I terroristi sono uguali a noi, sono quello che succede quando qualcuno dice agli stupidi che massacrando avranno quell’attenzione che gli è stata negata fino ad ora.

Nel 2016 farsi notare è qualcosa per cui vale la pena morire: non avrò prove, ma resto convinto che quello alla guida del camion a Nizza non sia poi troppo diverso dalla ragazzina che si suicidò in diretta video su Periscope.

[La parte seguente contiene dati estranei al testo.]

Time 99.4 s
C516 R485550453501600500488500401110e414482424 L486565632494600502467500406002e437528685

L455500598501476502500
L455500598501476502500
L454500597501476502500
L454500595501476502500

Siamo in guerra contro gli stupidi che abbiamo convinto per anni che meritavano la vita di Snoop Dogg per il solo fatto di esistere, gente con l’ego distrutto a forza di immaginarsi ricca, famosa e circondata di belle donne per poi svegliarsi in periferia e doversi accontentare di un lavoro in un fast food, troppi pochi like e qualche porno amatoriale. Gente che anche facendo la fame per due settimane non può comunque permettersi di andare a Porto Cervo, tutti i pisquani di questo mondo sulle cui ambizioni frustrate facciamo marketing, tutti quelli che cerchiamo di convincere che per essere delle bombe sexy basta un deodorante, e per diventare ricchi un gratta&vinci. Si sono accorti di essere dei miserabili falliti, e che fondamentalmente li prendevamo in giro: Daesh offre a quei musulmani ammirazione in cambio di morte, e mette il bollino sul loro ultimo disperato tentativo di essere qualcuno. La più geniale, spaventosa e spietata operazione di marketing mai vista.

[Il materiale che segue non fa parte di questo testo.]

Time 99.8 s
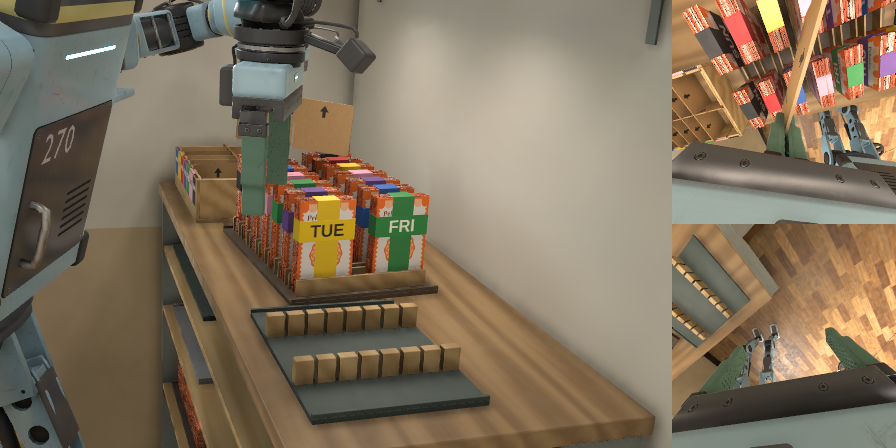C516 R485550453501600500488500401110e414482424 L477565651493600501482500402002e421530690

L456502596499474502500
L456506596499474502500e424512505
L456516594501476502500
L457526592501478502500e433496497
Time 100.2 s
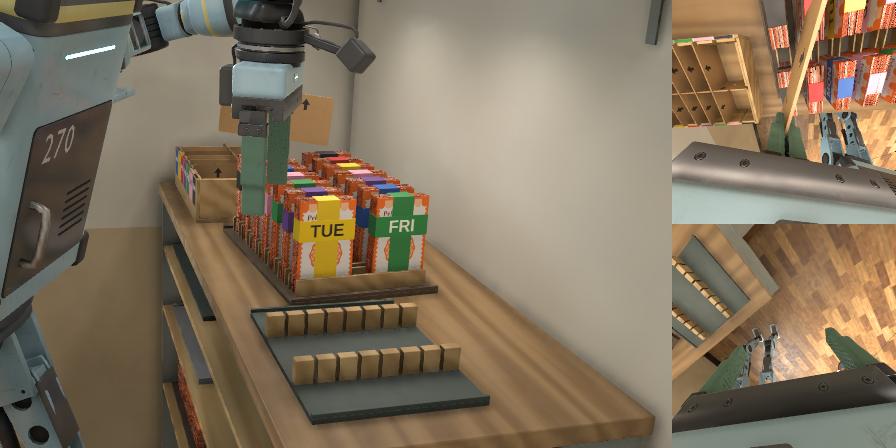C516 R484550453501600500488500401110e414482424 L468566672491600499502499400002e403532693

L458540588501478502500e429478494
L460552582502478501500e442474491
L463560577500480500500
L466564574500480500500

Ma rimangono dei poveri sfigati, non capiscono che Daesh si prende il loro merito e alla fine anche da morti non li odiamo quanto vorrebbero. Alla fine il Califfo Al-Baghdadi sappiamo tutti chi è, mentre i loro nomi li scordiamo subito. Salah Abdeslam lo ricordiamo, paradossalmente, perché non è morto, e in un certo senso è stato un vigliacco: lo ricordiamo perché era ricercato; qualcuno ricorda i nomi di quelli morti? Anche nell’aldilà rimangono dei poveri imbecilli, falliti e stupidi.

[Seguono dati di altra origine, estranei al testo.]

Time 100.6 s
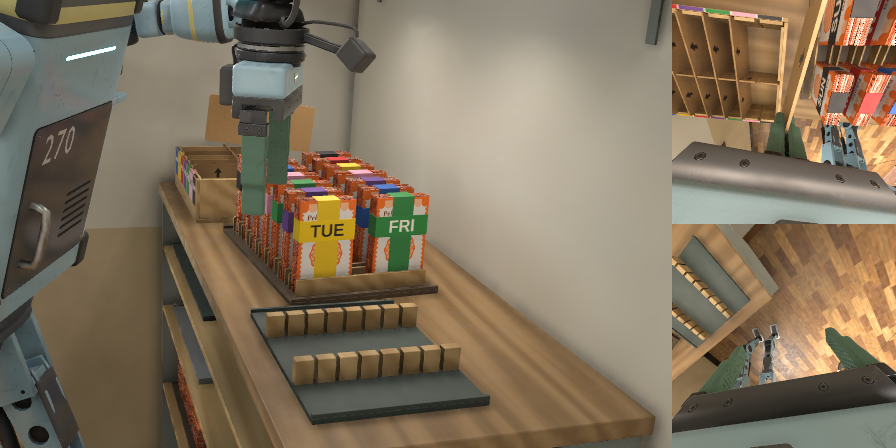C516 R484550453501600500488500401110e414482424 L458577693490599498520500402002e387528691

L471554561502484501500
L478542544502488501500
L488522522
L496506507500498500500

Siamo in guerra contro questo: poveri imbecilli, falliti e stupidi, a cui per futile buonismo non abbiamo mai voluto dire in faccia la verità, e ora loro ci odiano perché non sono come noi.
Ripartiamo da qui allora: siete dei poveri imbecilli, falliti e stupidi, e continuerete a non contare un tubo, anche se vi fate saltare in aria.
Convincetevene, che è meglio per tutti.